Angiotensin II receptor type 1 (AT1) is a G_{q/11}-coupled G protein-coupled receptor (GPCR) and the best characterized angiotensin receptor. It is encoded in humans by the AGTR1 gene. AT1 has vasopressor effects and regulates aldosterone secretion. It is an important effector controlling blood pressure and volume in the cardiovascular system. Angiotensin II receptor blockers are drugs indicated for hypertension, diabetic nephropathy and congestive heart failure.

== Signaling cascade ==

The angiotensin receptor is activated by the vasoconstricting peptide angiotensin II. The activated receptor in turn couples to G_{q/11} and thus activates phospholipase C and increases the cytosolic Ca^{2+} concentrations, which in turn triggers cellular responses such as stimulation of protein kinase C. Activated receptor also inhibits adenylate cyclase in hepatocytes and activates various tyrosine kinases.

== Function ==

The AT1 receptor mediates the major cardiovascular effects of angiotensin II. Effects include vasoconstriction, aldosterone synthesis and secretion, increased vasopressin secretion, cardiac hypertrophy, augmentation of peripheral noradrenergic activity, vascular smooth muscle cells proliferation, decreased renal blood flow, renal renin inhibition, renal tubular sodium reuptake, modulation of central sympathetic nervous system activity, cardiac contractility, central osmocontrol and extracellular matrix formation. The main function of angiotensin II in the brain is to stimulate drinking behavior, an effect that is mediated by the AT1 receptor.

== Clinical significance ==

Due to the hemodynamic pressure and volume effects mediated by AT1 receptors, AT1 receptor antagonists are widely prescribed drugs in the management of hypertension and stable heart failure.

== Animal studies ==

Elements of the renin-angiotensin system have been widely studied in a large variety of vertebrate animals including amphibians, reptiles, birds, and mammals.

AT1 receptor blockers have been shown to reduce fear memory recall in mice, but the reliability and relevance of this finding are to be determined.

== Gene ==

It was previously thought that a related gene, denoted as AGTR1B, existed; however, it is now believed that there is only one type 1 receptor gene in humans.
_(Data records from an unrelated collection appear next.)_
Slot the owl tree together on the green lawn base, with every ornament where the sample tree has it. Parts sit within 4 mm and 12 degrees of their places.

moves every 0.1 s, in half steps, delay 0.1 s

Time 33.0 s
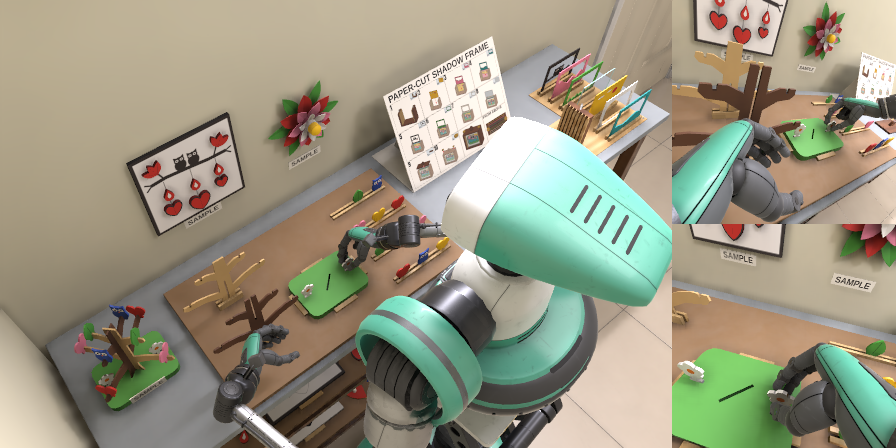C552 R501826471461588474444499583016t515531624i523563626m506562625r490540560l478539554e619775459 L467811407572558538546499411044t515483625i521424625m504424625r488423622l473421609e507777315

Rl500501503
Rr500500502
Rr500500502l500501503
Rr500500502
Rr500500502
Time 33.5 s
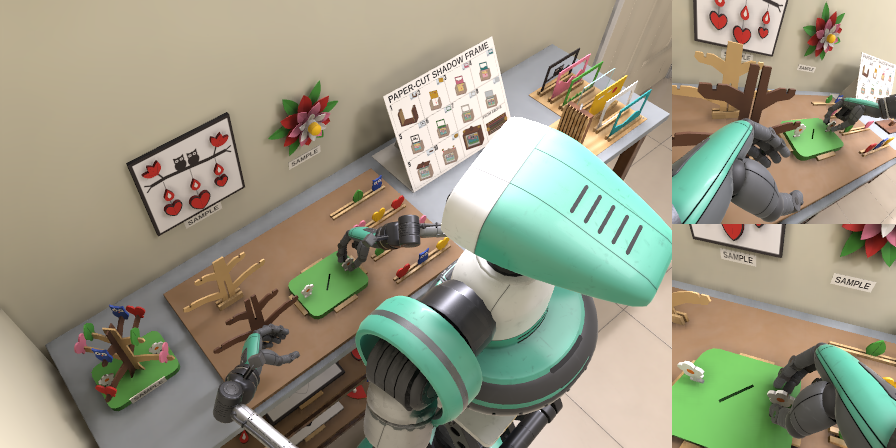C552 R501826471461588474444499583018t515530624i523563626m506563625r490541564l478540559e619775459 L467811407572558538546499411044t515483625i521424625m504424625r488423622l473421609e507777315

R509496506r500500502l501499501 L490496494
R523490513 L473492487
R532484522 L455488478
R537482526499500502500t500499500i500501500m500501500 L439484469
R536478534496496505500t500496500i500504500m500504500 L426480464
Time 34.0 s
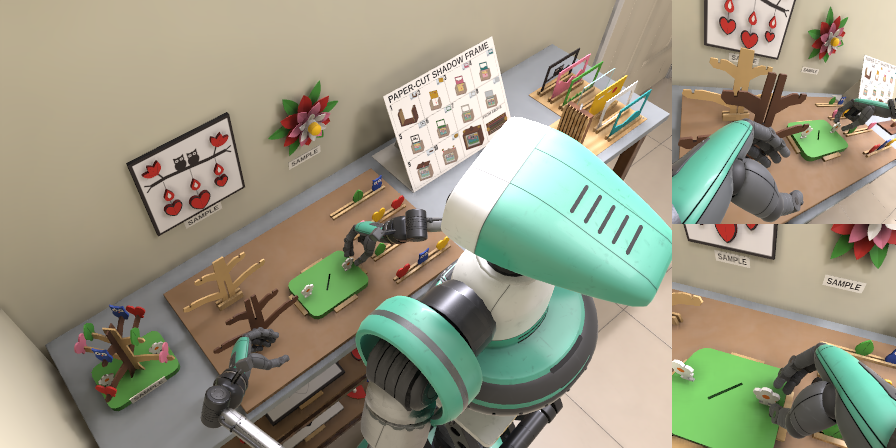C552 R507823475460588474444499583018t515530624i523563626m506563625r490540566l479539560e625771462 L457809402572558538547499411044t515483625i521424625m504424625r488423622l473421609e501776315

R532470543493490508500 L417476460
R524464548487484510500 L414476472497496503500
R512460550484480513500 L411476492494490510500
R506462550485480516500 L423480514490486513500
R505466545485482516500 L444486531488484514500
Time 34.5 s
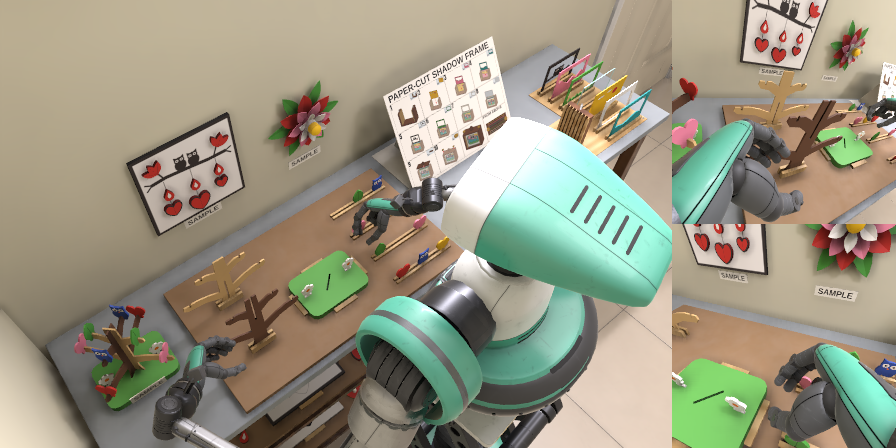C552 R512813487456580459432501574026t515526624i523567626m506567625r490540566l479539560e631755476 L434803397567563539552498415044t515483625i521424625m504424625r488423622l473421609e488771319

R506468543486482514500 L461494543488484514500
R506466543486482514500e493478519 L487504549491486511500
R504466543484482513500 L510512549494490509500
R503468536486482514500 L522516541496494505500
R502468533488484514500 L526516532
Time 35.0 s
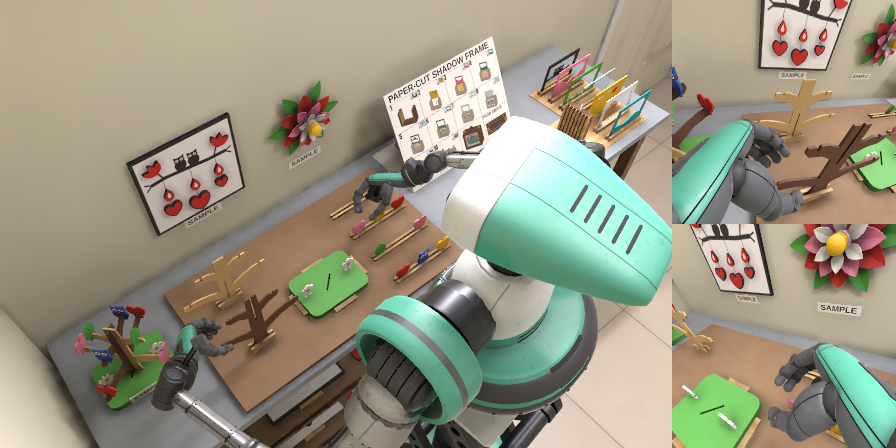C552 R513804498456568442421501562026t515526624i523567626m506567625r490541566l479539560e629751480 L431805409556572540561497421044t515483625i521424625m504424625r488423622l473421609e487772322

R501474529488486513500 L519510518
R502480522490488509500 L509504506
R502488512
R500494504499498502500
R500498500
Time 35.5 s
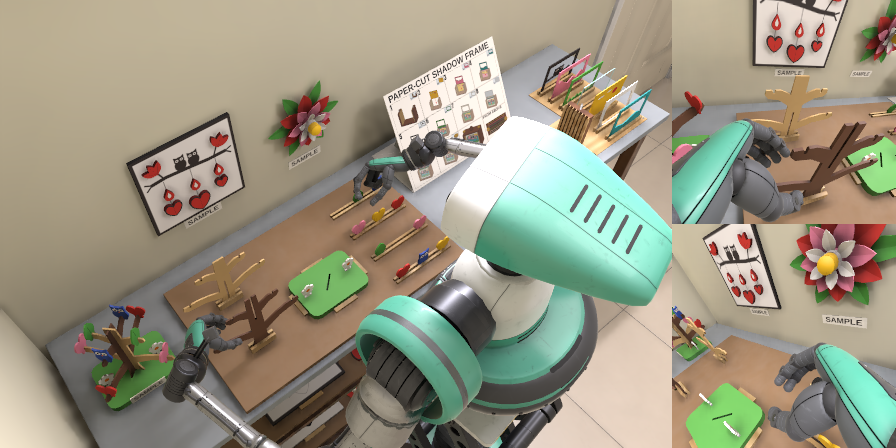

At least four transcript variants have been described for this gene. Additional variants have been described but their full-length nature has not been determined. The entire coding sequence is contained in the terminal exon and is present in all transcript variants.

A huge number of polymorphisms is reported in the databases for AT1R which provide an avenue to explore these polymorphisms for their implications in protein structure, function and drug efficacy. Methods In the current study all the SNPs (10234) reported in NCBI were analyzed and SNPs which were important in protein structure and drug interactions were identified. Structures of these polymorphic forms were modeled and in silico drug interaction studies were carried out. Results Result of the interaction studies with polymorphism was in correlation with the reported case. Two SNP mutated structures of AT1R i.e. rs780860717 (G288T), rs868647200 (A182C) shows considerably less binding affinities in case of all angiotensin receptor blockers (ARBs).

== Interactions ==

Angiotensin II receptor type 1 has been shown to interact with Zinc finger and BTB domain-containing protein 16. The protein's mRNA has been reported to interact with Mir-132 microRNA as part of an RNA silencing mechanism that reduces receptor expression.